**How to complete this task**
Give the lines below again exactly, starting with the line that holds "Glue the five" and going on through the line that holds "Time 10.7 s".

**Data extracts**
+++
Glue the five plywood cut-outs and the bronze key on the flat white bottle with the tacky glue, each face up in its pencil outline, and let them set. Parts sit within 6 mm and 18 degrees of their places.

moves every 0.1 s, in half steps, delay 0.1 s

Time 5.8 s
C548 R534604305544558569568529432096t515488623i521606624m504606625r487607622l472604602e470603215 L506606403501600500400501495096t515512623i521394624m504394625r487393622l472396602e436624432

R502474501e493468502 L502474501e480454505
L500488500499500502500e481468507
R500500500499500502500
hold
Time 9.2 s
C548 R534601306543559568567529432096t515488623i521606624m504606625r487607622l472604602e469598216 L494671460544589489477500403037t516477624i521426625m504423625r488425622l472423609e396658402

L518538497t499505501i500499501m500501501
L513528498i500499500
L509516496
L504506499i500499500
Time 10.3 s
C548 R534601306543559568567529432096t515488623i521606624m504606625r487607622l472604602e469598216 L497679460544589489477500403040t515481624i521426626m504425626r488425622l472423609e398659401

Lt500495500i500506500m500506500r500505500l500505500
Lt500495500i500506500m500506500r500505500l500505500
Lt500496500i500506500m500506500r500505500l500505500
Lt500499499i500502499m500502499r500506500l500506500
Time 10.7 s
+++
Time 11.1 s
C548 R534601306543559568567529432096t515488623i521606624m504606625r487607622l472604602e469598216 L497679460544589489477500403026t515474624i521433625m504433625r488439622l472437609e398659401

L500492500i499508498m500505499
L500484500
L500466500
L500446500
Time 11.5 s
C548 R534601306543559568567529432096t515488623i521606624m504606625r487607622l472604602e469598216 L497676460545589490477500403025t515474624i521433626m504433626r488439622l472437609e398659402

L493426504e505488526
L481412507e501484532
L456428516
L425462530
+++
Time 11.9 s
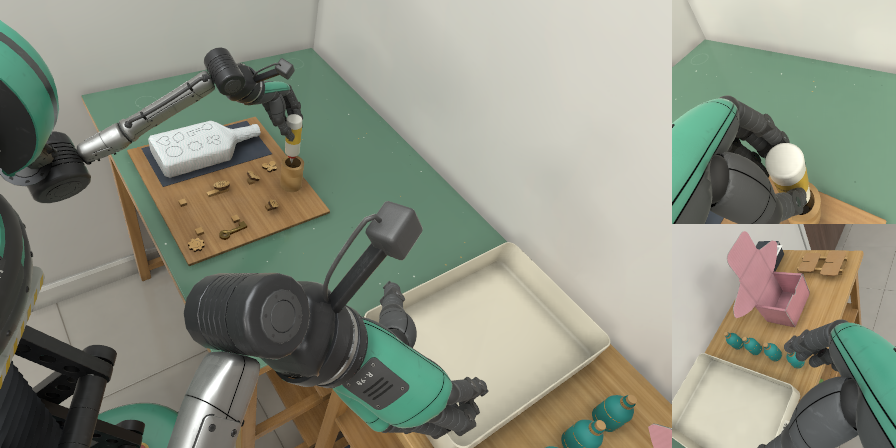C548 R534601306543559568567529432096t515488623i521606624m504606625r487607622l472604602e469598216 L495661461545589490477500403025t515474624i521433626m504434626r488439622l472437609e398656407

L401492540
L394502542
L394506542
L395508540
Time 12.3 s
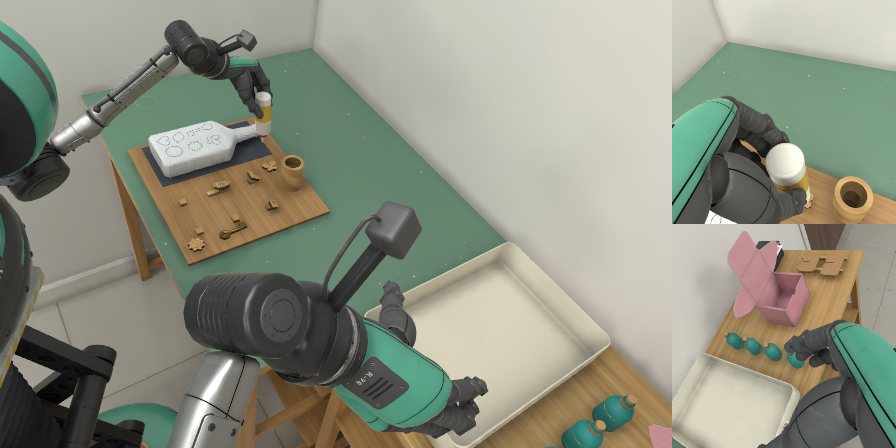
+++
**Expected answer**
Glue the five plywood cut-outs and the bronze key on the flat white bottle with the tacky glue, each face up in its pencil outline, and let them set. Parts sit within 6 mm and 18 degrees of their places.

moves every 0.1 s, in half steps, delay 0.1 s

Time 5.8 s
C548 R534604305544558569568529432096t515488623i521606624m504606625r487607622l472604602e470603215 L506606403501600500400501495096t515512623i521394624m504394625r487393622l472396602e436624432

R502474501e493468502 L502474501e480454505
L500488500499500502500e481468507
R500500500499500502500
hold
Time 9.2 s
C548 R534601306543559568567529432096t515488623i521606624m504606625r487607622l472604602e469598216 L494671460544589489477500403037t516477624i521426625m504423625r488425622l472423609e396658402

L518538497t499505501i500499501m500501501
L513528498i500499500
L509516496
L504506499i500499500
Time 10.3 s
C548 R534601306543559568567529432096t515488623i521606624m504606625r487607622l472604602e469598216 L497679460544589489477500403040t515481624i521426626m504425626r488425622l472423609e398659401

Lt500495500i500506500m500506500r500505500l500505500
Lt500495500i500506500m500506500r500505500l500505500
Lt500496500i500506500m500506500r500505500l500505500
Lt500499499i500502499m500502499r500506500l500506500
Time 10.7 s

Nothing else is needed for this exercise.